355 500 произведений, 25 200 авторов.

Электронная библиотека книг » Д. Н. Замполит » Провокатор (СИ) » Текст книги (страница 16)
Провокатор (СИ)
  • Текст добавлен: 7 июня 2021, 22:02

Текст книги "Провокатор (СИ)"


Автор книги: Д. Н. Замполит



сообщить о нарушении

Текущая страница: 16 (всего у книги 20 страниц) [доступный отрывок для чтения: 8 страниц]

Глава 19

Весна 1900

И пошли они до городу Парижа… а куда деваться, если там всемирная выставка и Русское техническое общество прямо душу из меня вынуло, чтобы я непременно и как штык. Российский отдел предполагался самым большим, причем немалая часть экспозиции была “путейской” – от кандидата на гран-при Красноярского железнодорожного моста и колоссальной панорамы Транссиба до наших с Василием Петровичем поделок. Так что отказаться было никак невозможно, а под поездку я подгадал и другие дела, чтобы все разом – и Ленин будет в альпийских краях, и Чернов торчит в Париже, и Цюрих с Веной тоже ждут.

На этот раз неожиданных попутчиков не оказалось, на Nord Express ехали мы вместе с Собко, причем из Питера, куда нас выдернул Хилков за отеческим министерским напутствием, как будто без него ничего не выйдет, путеукладчик же в масштабе где-то 1:40 и действующая модель автосцепки уехали во Францию на две недели раньше и должны были ждать нас на стенде.

С Варварой, несмотря на мое безропотное участие в экипировке к новому модному сезону, мы крепко поссорились – поездка в Париж (в Париж!) никак без нее обойтись не могла.
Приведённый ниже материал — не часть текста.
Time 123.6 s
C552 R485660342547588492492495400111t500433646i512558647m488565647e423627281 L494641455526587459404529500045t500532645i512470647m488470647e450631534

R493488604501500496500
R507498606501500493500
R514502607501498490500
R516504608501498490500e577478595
Как я не старался объяснить, что буду метаться там исключительно по делам, что мне просто некогда будет ее выводить куда-либо, что это не Баден-Баден, что предстоят еще скучные Берн, Цюрих и Мюнхен, столица моды манила сильней. А уж когда я ляпнул, что на обратном пути дорога пройдет через Вену…
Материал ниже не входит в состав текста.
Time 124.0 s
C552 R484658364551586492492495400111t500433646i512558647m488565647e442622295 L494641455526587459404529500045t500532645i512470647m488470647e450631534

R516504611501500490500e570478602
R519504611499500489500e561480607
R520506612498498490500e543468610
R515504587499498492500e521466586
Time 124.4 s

Решение нашлось неожиданно, у Василия Петровича была такая же беда с женой и минус на минус дал плюс, мы отправили дам отдельно, тоже Норд-Экспрессом, но из Москвы, причем Вера Павловна Собко взяла в сопровождении свою горничную, одну на двоих. Две (три) женщины в Париже вполне способны провести полдня без мужчин, которые будут по уши заняты на выставке. Но Варвара точно заимела на меня зуб и чую, не за горами окончательное расставание, а жаль, не люблю когда с обидками.

В семь вечера с четвертью мы вошли под своды охряного Варшавского вокзала с часовой башней над главным входом, где на путях уже стоял самый знаменитый европейский поезд, всего лишь шесть темно-коричневых вагонов – четыре спальных, ресторан и багажный. Как опытные путешественники, мы заблаговременно сдали в него чемоданы и проследовали в купе – я с привычной уже сумкой через плечо, а Собко с дорожным саквояжем из толстой свиной кожи.

Гудок, свисток, вниз пошел и опять нас помчал паровоз – вдоль телеграфных столбов, на которых вслед за нами бежали вверх-вниз провода, через псковские леса и болота, на Двинск и Вильно.

Предотъездная суматоха еще довлела над нами и пару часов мы пытались привести в порядок захваченные с собой бумаги, но постепенно успокоились, тяпнули коньячку и просто завались спать пораньше. Собко засопел сразу, а у меня перед глазами все вспыхивали эпизоды последних недель.

Зубатов…

– Этот ваш Ульянов был проездом в Москве и, судя по всему, провел здесь несколько конспиративных встреч, – разговор в квартире на Молчановке начальник охранного отделения начал спокойно, но в ходе рассказа о визите Ильича в Первопрестольную все больше и больше раздражался.

– Помилуйте, он такой же мой, как и ваш, Сергей Васильевич, – вернул я мяч.

– Да, извините. Наблюдение шло за ним по пятам, но потеряло в меблированных комнатах “Елабуга”.

– Елабуга… Елабуга… что-то знакомое… А! Это же рядом, на Арбатской площади, по соседству с книжным магазином Померанцева? Смешное название, вокруг все больше “Вены” да “Парижи”.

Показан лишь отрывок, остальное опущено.